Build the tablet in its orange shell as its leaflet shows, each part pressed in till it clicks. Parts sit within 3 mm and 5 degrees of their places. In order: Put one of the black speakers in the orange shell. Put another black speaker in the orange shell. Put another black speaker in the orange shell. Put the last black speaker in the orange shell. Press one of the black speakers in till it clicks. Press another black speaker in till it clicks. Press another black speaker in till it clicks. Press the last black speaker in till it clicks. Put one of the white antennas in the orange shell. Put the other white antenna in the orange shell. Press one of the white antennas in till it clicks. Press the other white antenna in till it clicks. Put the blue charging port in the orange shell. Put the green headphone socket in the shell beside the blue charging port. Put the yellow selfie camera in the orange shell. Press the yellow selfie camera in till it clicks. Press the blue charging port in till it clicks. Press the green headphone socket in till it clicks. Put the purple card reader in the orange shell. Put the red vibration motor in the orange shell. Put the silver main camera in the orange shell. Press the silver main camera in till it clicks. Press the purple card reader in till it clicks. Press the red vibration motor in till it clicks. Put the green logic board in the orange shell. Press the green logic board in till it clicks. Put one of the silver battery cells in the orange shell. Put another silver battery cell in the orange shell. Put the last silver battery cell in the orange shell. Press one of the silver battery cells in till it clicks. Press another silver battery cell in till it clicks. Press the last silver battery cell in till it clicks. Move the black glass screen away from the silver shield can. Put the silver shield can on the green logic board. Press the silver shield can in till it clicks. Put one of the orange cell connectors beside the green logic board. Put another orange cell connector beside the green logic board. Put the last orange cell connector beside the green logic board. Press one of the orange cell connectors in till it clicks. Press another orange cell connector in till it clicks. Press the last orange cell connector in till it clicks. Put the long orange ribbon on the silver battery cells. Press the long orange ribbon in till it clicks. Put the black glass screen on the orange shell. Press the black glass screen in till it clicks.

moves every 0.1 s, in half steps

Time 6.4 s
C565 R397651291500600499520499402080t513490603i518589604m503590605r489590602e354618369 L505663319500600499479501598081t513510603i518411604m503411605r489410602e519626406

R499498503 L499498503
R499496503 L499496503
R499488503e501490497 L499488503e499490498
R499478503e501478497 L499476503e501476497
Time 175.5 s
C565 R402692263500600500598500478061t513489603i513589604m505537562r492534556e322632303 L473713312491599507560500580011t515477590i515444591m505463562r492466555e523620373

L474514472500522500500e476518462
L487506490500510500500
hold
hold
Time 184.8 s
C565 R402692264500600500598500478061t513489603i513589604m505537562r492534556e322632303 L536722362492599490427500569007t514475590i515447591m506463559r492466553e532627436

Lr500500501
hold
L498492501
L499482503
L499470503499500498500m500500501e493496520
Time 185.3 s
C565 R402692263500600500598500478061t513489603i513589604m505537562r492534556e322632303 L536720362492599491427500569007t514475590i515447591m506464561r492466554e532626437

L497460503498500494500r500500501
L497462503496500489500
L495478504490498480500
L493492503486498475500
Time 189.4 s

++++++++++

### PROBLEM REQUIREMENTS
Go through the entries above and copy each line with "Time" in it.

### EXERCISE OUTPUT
Time 6.4 s
Time 175.5 s
Time 184.8 s
Time 185.3 s
Time 189.4 s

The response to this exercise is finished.